FATAL BLOCKER: cannot put Claude inside a Fortanix enclave. Claude weights are not licensed for self-hosting. Anthropic’s own Confidential Inference via Trusted VMs (Nov 2024) is research-stage, not a product. Fortanix presumes you own the model (Llama, Mistral). Once a request leaves your enclave to hit api.anthropic.com, the TEE guarantee is broken.

ESTIMATED COST (USD/YR)

$200K–$600K/yr all-in. DSM: $30K–$80K entry, $100K–$250K+ HA production. CCM: $50K–$150K add-on. Armet AI: $250K–$500K+. Plus Azure CVM compute ($0.50–$2/hr per node). No public price list.

TIME TO IMPLEMENT

POC: 6–10 weeks (Azure CVM provisioning, attestation wiring, one workload). Production: 6–9 months with a dedicated security engineer + Fortanix professional services engagement. Not weeks.

WHAT WE NEED

Azure CVM quota (DCasv5/ECasv5 SEV-SNP or DCesv5 TDX). Azure Attestation Service. BAA with Microsoft (have) + Fortanix (separate). Self-hostable model (Llama 3, Mistral, Phi) — not Claude. Python/Go/Java SDKs. Fortanix REST APIs + CCM node agents.

RED FLAGS

Claude unsupported — period. Massive overkill for Phase A non-PHI data. Operational drag: attestation failures, CVM patching, H100 GPU availability constrained. Better Phase A alt: Azure OpenAI + BAA + private endpoint + CMK covers 95% of the threat model at 1% of the cost.

SGA
VERDICT
Revisit only when ALL three hold: (a) Phase B PHI is in active scope, AND (b) we’re willing to self-host an open model in place of Claude, AND (c) Anthropic productizes confidential inference. Today, none of those apply.
The Decision · Side-by-Side

Vendor Decision Matrix — And What I’d Recommend

17 / 17
Product Category Verdict Score Cost / yr Time to Prod Killer Issue
Skyflow
LLM Privacy Vault
Tokenization vault Partial 4 $120K–$200K 4–8 weeks Enterprise pricing for an enterprise problem we don’t have yet.
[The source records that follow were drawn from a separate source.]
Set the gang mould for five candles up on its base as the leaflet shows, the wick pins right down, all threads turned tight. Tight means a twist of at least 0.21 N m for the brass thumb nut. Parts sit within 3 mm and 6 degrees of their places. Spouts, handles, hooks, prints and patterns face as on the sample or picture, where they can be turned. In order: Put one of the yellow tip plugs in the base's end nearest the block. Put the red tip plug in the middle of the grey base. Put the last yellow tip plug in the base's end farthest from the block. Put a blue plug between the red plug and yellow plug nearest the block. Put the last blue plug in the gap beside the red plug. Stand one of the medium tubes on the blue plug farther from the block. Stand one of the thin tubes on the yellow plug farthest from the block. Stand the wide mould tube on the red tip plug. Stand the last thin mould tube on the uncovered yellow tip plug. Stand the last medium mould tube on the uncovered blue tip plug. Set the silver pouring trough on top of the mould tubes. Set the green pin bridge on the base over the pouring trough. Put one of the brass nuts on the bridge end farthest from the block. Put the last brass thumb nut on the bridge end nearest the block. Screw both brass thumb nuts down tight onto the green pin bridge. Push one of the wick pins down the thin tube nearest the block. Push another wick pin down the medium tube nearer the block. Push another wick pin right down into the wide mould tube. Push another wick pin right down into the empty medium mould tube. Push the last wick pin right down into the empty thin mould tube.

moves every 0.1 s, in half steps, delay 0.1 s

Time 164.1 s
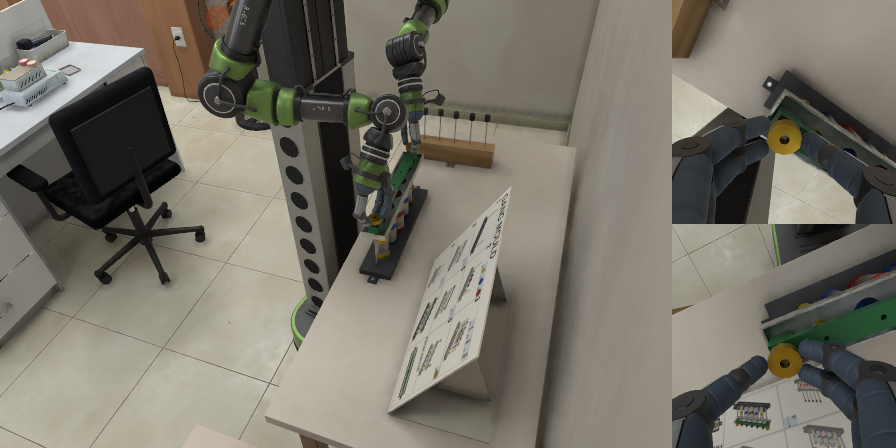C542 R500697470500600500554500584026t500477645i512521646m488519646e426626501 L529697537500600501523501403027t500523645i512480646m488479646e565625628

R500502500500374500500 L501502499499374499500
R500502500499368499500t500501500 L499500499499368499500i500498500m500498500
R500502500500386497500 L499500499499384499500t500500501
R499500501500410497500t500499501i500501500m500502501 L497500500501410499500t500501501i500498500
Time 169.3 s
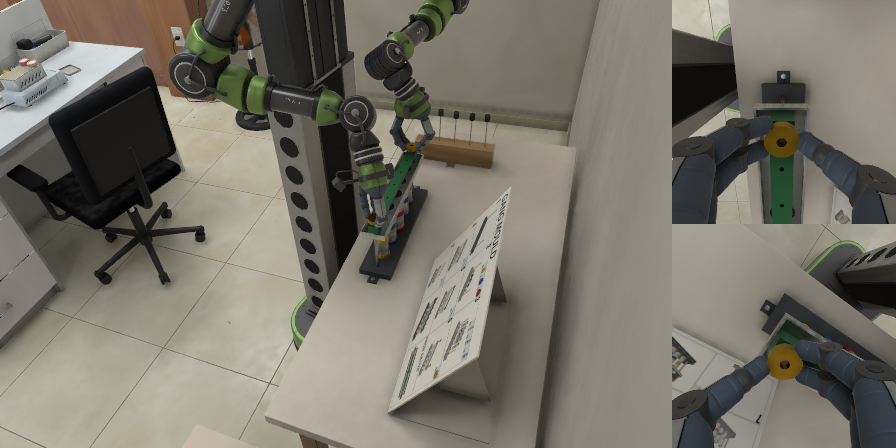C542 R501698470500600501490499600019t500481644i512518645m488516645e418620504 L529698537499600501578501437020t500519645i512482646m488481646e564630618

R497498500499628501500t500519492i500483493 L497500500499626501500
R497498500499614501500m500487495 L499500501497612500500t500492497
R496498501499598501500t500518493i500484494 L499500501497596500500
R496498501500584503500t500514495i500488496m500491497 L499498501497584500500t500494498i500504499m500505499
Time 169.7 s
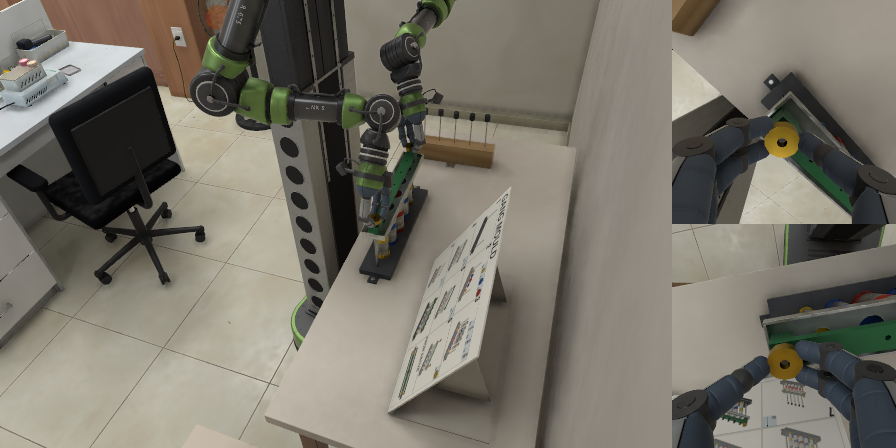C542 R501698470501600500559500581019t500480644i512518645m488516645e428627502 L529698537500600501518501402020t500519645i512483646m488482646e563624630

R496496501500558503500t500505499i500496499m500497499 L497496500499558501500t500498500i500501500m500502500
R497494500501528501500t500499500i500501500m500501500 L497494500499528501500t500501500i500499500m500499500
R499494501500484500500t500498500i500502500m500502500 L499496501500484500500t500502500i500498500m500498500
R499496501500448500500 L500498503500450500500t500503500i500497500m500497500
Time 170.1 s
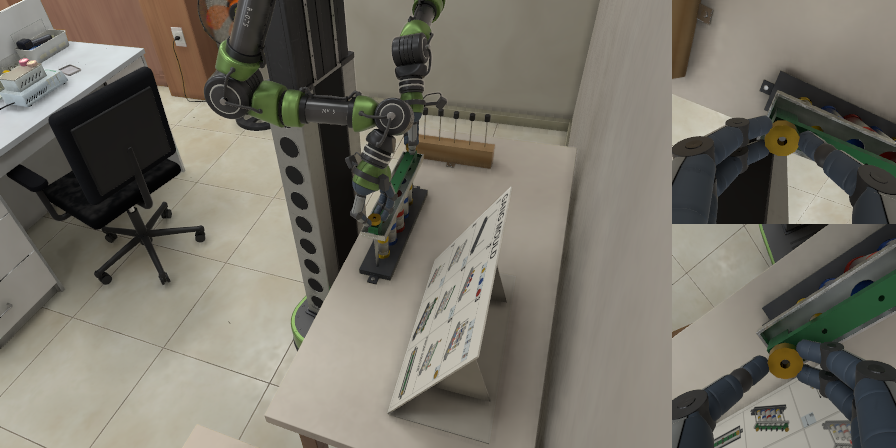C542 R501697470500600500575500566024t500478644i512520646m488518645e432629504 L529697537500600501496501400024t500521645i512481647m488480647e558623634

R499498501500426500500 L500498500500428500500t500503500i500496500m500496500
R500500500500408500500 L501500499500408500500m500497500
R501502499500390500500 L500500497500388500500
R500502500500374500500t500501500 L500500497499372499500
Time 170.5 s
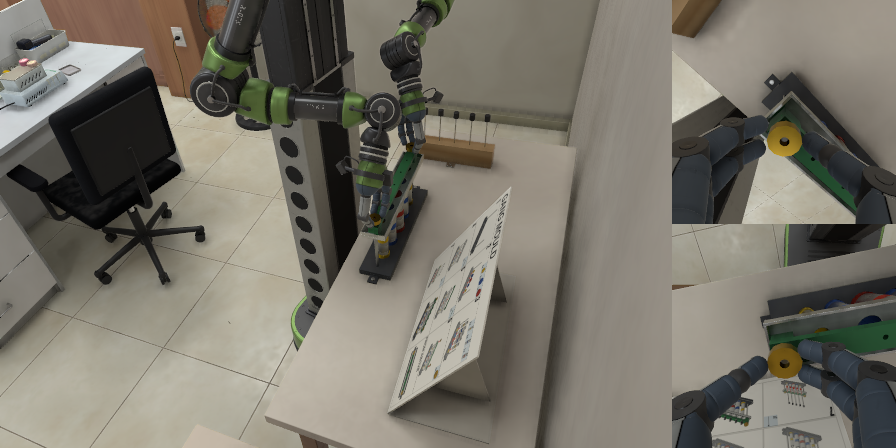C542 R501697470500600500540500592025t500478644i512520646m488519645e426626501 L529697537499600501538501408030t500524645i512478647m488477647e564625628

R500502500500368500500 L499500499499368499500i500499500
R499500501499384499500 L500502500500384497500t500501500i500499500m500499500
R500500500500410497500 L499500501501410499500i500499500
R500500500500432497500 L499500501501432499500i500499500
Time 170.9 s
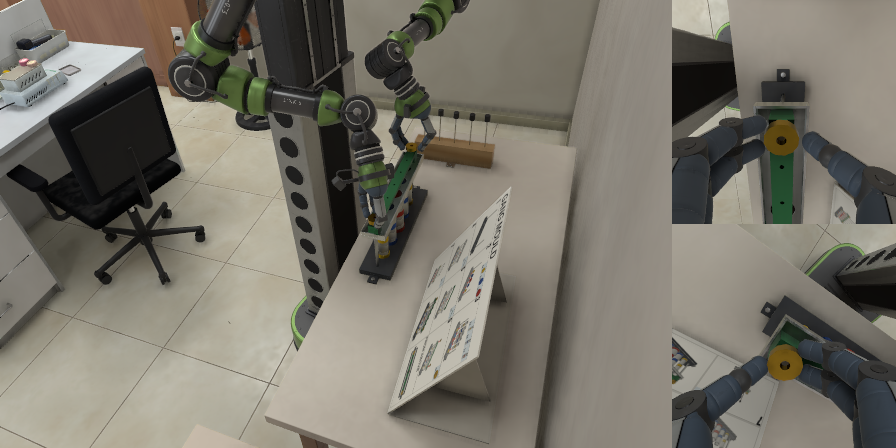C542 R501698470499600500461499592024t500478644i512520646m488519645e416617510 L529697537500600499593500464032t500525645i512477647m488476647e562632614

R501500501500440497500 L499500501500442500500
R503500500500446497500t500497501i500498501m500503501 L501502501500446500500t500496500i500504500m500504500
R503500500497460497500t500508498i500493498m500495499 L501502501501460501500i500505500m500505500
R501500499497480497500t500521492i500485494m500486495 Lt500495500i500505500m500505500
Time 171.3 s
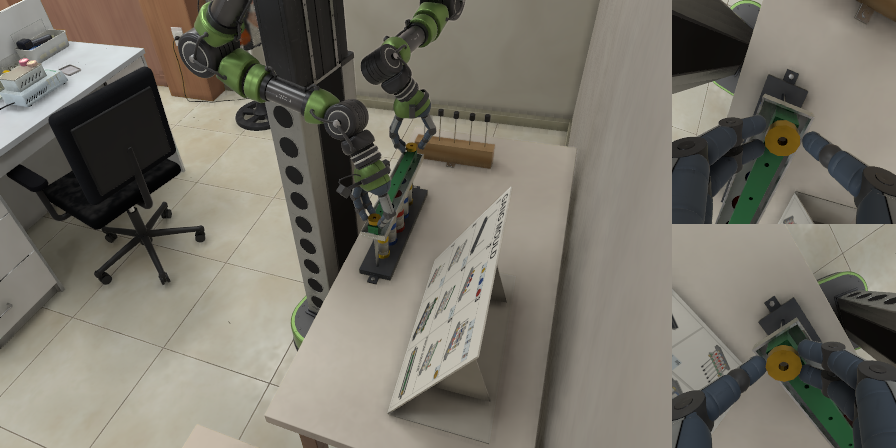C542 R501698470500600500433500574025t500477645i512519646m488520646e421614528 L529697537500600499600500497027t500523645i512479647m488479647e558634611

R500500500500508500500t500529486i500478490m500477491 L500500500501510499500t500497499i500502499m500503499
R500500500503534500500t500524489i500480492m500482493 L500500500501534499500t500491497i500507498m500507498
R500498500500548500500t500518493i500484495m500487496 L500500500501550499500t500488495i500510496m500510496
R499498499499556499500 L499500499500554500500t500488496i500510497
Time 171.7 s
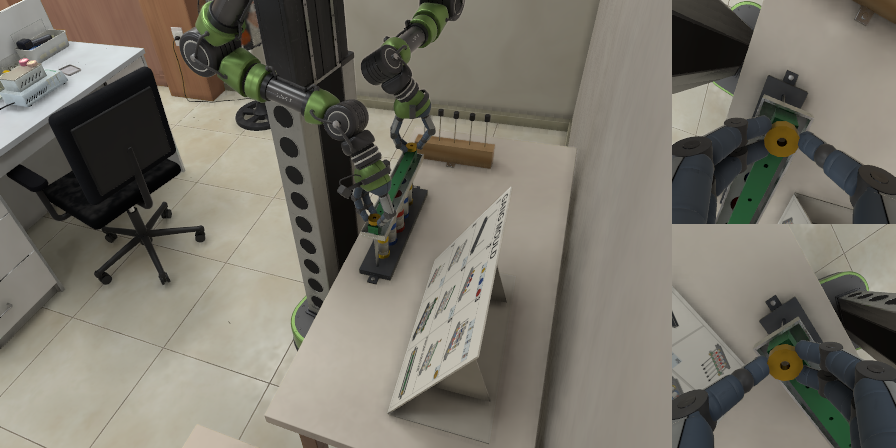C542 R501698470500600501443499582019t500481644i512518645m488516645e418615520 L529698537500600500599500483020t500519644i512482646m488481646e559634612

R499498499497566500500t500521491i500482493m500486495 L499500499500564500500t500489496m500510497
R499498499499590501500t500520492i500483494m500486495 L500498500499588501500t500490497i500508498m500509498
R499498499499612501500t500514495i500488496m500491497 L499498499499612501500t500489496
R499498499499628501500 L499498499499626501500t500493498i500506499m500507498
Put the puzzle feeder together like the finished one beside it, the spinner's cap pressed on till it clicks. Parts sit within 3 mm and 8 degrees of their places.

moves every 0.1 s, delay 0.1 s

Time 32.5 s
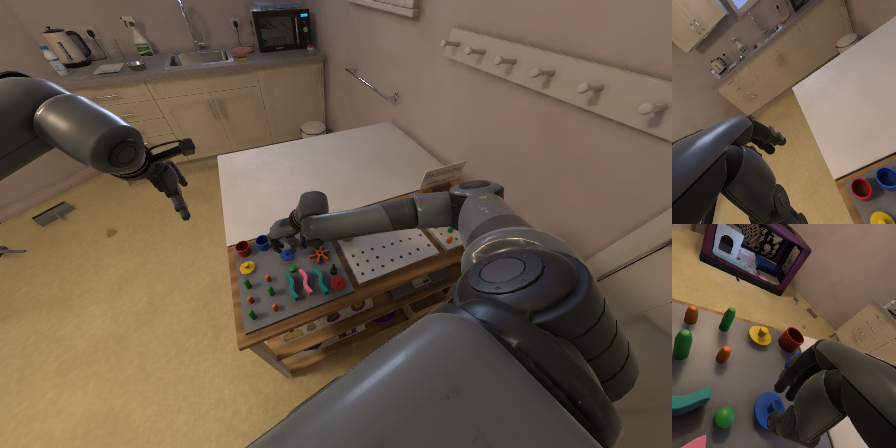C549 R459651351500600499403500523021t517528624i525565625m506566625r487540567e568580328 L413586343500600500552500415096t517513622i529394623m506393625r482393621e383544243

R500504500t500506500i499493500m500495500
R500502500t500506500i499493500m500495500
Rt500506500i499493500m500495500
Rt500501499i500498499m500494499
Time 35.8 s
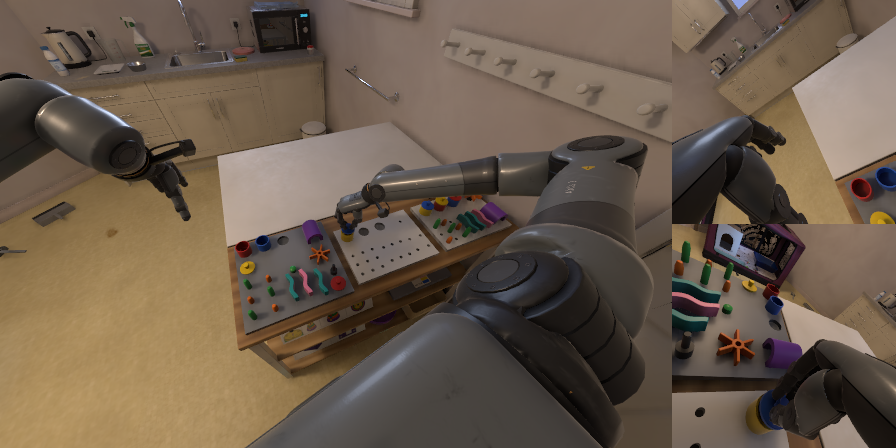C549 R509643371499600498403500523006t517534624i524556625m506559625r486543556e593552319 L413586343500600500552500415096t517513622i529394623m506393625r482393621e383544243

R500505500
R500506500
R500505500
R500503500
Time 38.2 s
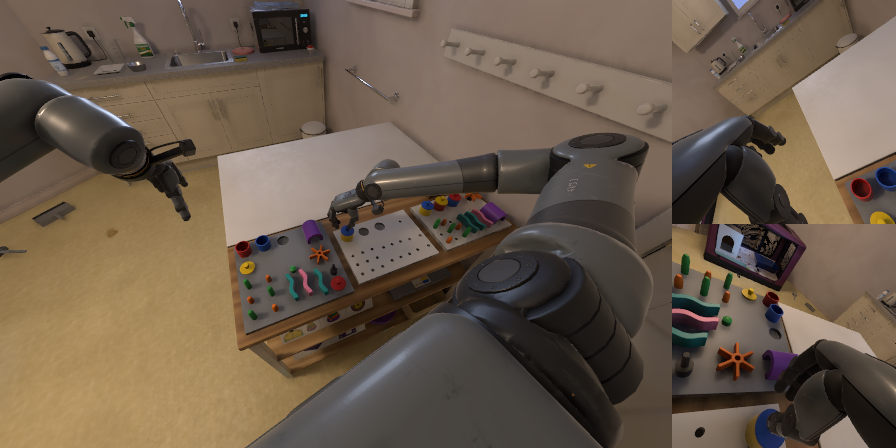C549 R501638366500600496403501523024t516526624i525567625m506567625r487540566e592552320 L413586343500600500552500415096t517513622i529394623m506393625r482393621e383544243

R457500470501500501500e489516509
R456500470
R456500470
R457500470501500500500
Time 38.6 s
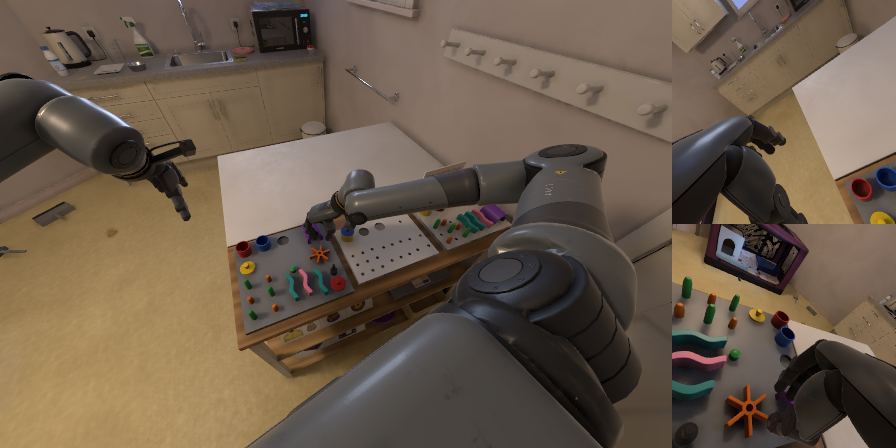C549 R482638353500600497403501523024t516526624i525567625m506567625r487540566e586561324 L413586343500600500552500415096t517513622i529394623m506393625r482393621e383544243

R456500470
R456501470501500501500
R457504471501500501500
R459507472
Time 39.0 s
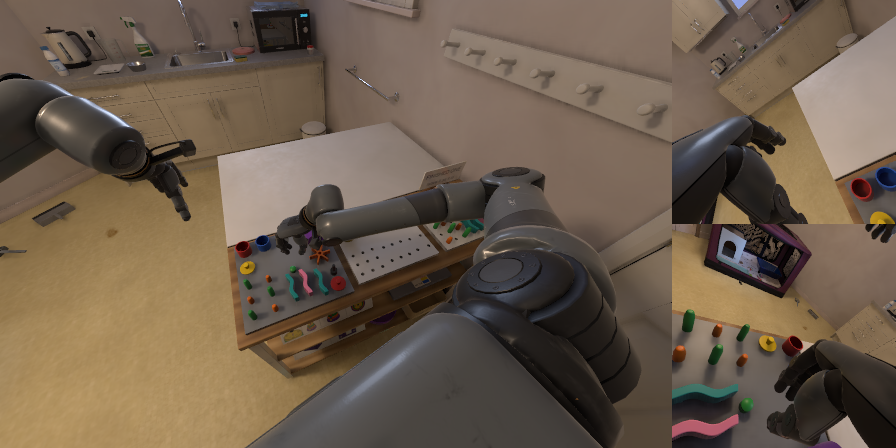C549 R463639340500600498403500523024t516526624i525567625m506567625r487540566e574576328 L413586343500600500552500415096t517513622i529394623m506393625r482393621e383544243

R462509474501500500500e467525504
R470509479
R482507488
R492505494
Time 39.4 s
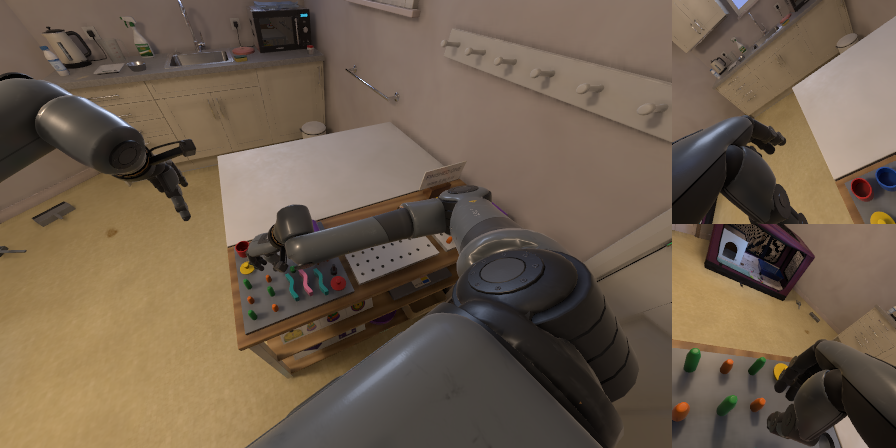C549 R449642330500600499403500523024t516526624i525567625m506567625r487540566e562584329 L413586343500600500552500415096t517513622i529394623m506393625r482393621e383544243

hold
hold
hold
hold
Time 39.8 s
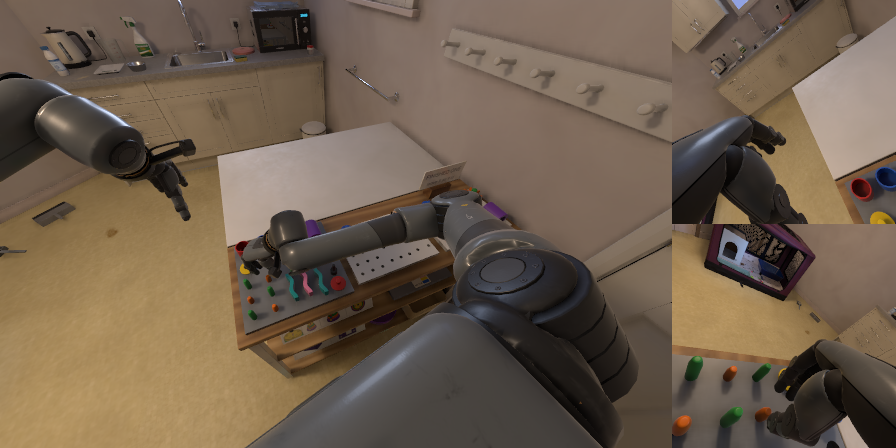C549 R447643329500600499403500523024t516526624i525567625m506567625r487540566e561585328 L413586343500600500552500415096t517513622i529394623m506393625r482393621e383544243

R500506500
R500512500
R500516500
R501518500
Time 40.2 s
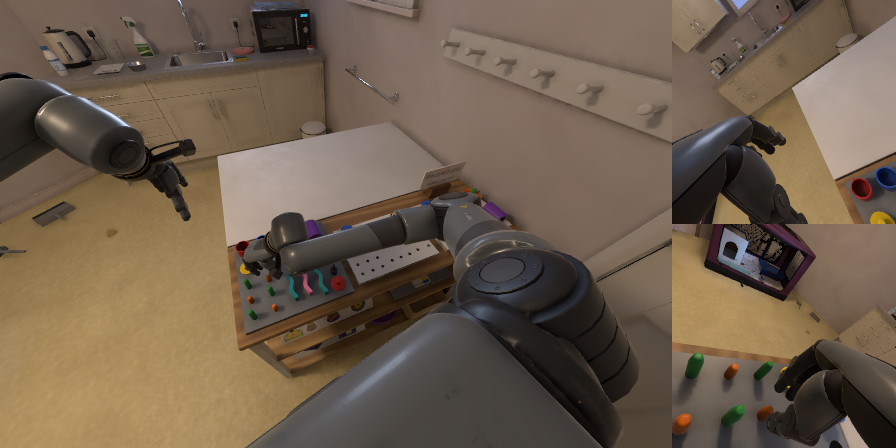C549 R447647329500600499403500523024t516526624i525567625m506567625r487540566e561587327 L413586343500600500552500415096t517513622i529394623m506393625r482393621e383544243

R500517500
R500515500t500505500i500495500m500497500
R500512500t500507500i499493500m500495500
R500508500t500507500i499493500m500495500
AWS-hosted, not Azure-native.
Protecto.ai
REST tokenization API
API tokenization Partial 5 $3K–$120K 2–4 weeks Best technical pattern match. Solves a Phase B problem we don’t have today.
John Snow Labs
Healthcare NLP
NLP library Poor 3 $50K–$120K 6–10 weeks Hospital-system tooling. No dental NER. Spark JVM dependency.
Datavant
Privacy Hub + Connect
Data linkage Poor 2 $130K–$350K 6–9 months Wrong problem class (cross-dataset linkage). AWS-only. No Azure support.
Granica
Screen / AI Safe Room
LLM masking proxy Poor 3 $60K–$250K 6–10 weeks Azure NOT supported. Series A, early access, zero healthcare references.
hoop.dev
Access gateway
DB / MCP gateway Poor 3 $5K–$15K 6–10 weeks Wrong dataflow direction. Built for human→DB, not script→LLM.
Fortanix
Confidential compute
Hardware enclaves Poor 3 $200K–$600K 6–9 months Cannot put Claude inside any enclave. Anthropic doesn’t license self-hosting.
Homegrown (Presidio)
Microsoft OSS + dental regex
In-process Python lib Strong 8 $0 license 1–2 weeks None — right-sized for Phase A. Buy commercial only when Phase B PHI volume justifies it.
RECOMMENDED PATH
Homegrown
+ Presidio
Every commercial vendor is either wrong-tool, wrong-cloud, or 10–100× overpriced for the OM Daily Agent’s Phase A scope. Microsoft Presidio is Azure-native, open-source, and runs in-process — 1–2 weeks of engineering, $0 license. Re-evaluate Protecto.ai or Skyflow the moment Phase B activates and PHI volume + cross-system tokenization needs make a commercial tool earn its keep.